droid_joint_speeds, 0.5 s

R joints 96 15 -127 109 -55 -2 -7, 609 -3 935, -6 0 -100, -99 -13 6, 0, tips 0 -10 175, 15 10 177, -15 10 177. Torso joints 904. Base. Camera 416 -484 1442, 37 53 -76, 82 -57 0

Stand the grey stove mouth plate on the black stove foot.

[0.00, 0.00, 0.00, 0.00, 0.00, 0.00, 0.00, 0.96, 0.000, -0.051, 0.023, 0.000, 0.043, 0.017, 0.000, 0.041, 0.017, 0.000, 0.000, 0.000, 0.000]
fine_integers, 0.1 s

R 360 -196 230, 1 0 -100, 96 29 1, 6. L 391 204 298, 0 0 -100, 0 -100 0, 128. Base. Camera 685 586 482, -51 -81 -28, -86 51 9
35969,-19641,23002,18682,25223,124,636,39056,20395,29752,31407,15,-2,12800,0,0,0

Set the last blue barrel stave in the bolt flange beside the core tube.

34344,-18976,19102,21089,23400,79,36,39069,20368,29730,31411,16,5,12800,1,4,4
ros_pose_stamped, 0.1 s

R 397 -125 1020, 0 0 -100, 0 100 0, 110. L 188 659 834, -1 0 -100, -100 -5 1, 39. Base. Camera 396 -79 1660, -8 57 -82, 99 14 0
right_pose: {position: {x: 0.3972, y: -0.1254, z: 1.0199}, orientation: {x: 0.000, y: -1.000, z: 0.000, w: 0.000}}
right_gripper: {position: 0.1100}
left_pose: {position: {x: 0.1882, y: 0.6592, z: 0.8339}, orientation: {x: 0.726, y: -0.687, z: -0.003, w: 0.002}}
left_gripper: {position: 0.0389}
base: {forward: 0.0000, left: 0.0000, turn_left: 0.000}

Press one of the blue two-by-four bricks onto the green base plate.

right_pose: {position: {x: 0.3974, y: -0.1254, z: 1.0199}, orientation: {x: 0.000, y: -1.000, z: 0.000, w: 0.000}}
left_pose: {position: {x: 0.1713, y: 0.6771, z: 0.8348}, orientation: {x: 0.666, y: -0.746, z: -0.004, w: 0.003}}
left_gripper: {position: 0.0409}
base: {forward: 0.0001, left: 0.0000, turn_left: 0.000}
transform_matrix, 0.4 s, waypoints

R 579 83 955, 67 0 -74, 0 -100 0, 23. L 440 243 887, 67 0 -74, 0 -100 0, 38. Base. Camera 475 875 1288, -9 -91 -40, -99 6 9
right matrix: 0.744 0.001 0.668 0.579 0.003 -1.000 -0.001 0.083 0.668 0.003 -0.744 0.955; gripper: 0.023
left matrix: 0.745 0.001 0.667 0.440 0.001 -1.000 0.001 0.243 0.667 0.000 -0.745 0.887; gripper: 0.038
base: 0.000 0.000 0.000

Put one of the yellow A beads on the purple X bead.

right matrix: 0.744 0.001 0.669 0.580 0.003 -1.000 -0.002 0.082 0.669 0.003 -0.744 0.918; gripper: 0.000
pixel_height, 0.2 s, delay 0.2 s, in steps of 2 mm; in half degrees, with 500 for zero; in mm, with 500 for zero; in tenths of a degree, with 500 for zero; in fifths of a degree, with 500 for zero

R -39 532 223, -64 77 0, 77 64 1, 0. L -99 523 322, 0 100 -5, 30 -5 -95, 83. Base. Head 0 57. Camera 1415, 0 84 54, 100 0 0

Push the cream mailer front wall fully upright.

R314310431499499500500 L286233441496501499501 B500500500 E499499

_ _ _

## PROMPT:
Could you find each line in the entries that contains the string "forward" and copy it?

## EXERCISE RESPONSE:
base: {forward: 0.0000, left: 0.0000, turn_left: 0.000}
base: {forward: 0.0001, left: 0.0000, turn_left: 0.000}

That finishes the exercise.